Ésta que veis aquí arriba no es la salita de estar de mi abuela ni tampoco el comedor de Rita, la vecina del primero. Podrían serlo, pero no. Cortinas de blanco moteado a medio recoger, estores venecianos de imitación, clásico escay en sillas y butacas, inevitable paisaje al óleo, lámpara acristalada colgante, una luz ténue y macilenta… Sobre todo, la luz: tan almodovariano es todo que casi imagino a Carmen Maura irrumpiendo por un costado a todo gritar. Hoy he estado media tarde trabajando allí. En esta misma mesa que podía ocupar cualquier piso de estudiantes. La mar de a gusto.
Este cuartico era el despacho del anterior director del periódico. Ahora es sala de reuniones. Aquí, en el sur de Suecia: donde en la terminal del aeropuerto también se arraciman mesas de hule, los techos tienen la altura de los de mi casa y se sale del aparcamiento apenas por una vereda. O quizá por eso. Pensaba hoy que según sea el aeropuerto de una ciudad, así son sus diarios (aunque esto no es siempre verdad). En Suecia se puede contar lo que le pasa a la gente porque la gente está cerca. Ni los diarios ni los aeropuertos intimidan.

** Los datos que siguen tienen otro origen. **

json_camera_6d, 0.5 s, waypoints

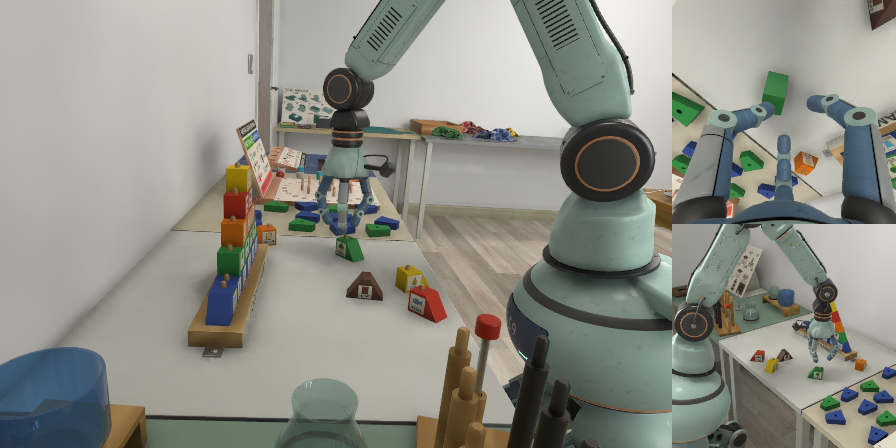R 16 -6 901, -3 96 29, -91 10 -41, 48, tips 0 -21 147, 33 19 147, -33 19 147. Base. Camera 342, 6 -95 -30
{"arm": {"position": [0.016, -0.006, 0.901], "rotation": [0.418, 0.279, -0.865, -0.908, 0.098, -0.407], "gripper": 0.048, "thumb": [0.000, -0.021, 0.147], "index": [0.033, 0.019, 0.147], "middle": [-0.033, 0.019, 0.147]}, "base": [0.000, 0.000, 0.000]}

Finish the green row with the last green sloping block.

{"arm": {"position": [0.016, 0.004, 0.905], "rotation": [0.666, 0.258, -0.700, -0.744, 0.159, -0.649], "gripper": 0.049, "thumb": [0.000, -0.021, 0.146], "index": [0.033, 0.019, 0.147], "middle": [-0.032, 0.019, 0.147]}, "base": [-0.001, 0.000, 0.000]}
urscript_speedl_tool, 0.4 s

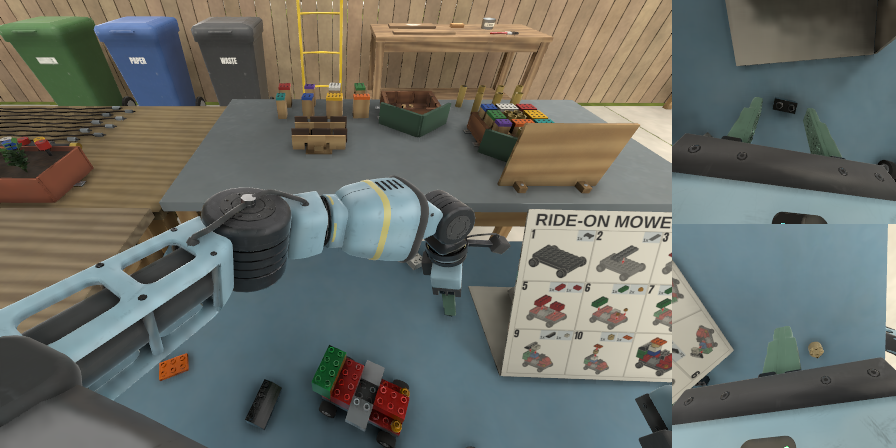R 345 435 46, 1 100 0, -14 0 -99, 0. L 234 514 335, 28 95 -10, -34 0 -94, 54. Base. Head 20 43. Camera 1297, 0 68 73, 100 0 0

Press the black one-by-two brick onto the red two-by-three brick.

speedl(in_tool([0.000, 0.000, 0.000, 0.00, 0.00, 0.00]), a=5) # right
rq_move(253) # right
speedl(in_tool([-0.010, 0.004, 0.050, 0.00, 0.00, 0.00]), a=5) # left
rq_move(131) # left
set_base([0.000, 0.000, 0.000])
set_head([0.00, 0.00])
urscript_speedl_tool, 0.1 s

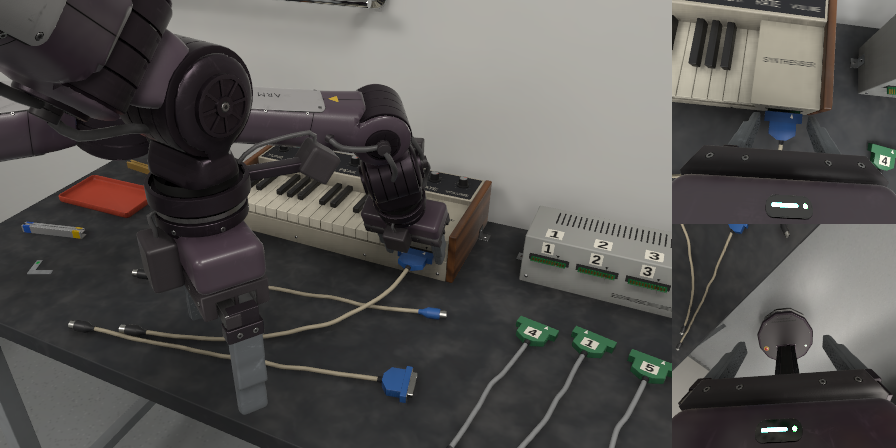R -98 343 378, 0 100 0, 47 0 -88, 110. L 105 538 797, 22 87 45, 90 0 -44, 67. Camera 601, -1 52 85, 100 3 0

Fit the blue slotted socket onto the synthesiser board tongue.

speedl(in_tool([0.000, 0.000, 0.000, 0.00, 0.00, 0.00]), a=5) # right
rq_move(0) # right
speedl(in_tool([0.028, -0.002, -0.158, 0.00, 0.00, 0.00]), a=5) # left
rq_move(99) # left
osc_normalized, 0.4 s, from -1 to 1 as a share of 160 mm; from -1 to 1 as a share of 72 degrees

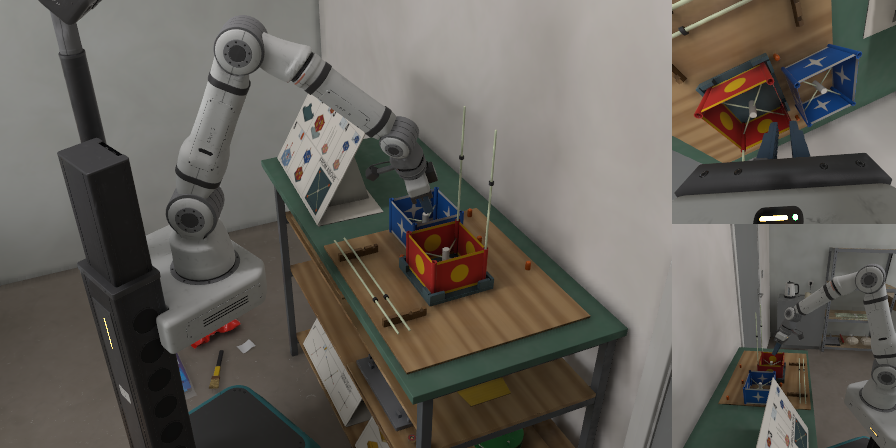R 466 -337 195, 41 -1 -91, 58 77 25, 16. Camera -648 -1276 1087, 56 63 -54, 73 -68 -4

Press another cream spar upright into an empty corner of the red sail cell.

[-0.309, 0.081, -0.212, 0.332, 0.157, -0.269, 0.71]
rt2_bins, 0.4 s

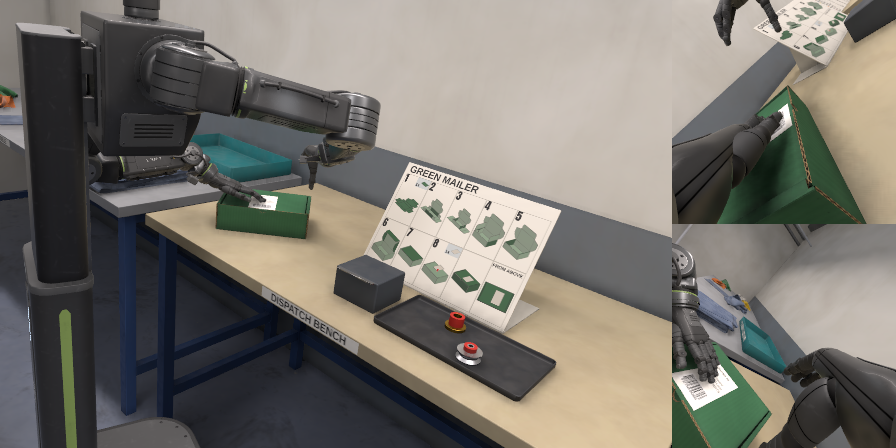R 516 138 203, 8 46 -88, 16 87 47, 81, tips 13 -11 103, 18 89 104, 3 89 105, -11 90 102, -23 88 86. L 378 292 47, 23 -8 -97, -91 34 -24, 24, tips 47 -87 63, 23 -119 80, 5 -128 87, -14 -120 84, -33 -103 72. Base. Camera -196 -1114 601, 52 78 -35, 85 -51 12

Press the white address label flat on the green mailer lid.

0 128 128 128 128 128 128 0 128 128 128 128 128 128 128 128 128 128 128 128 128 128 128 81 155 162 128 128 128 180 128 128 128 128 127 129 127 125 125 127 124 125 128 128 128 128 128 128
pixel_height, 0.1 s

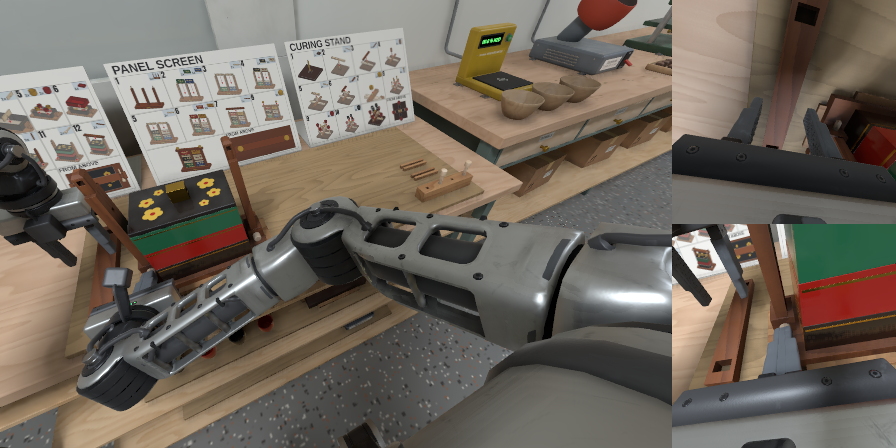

Si se compara con las espaciales redacciones multimedia que impulsan esos gurús de pacotilla, ésta de Barometern en el centro de Kalmar es un juguete. En poco meses tirarán el edificio por dentro, me cuentan. Como el triángulo que llama a tapa en La Nación o la pareja griega que nos cebaba con asados y otros manjares en Atenas, por recordar dos mudanzas legendarias, lo importante es aquí que se salven las cortinas.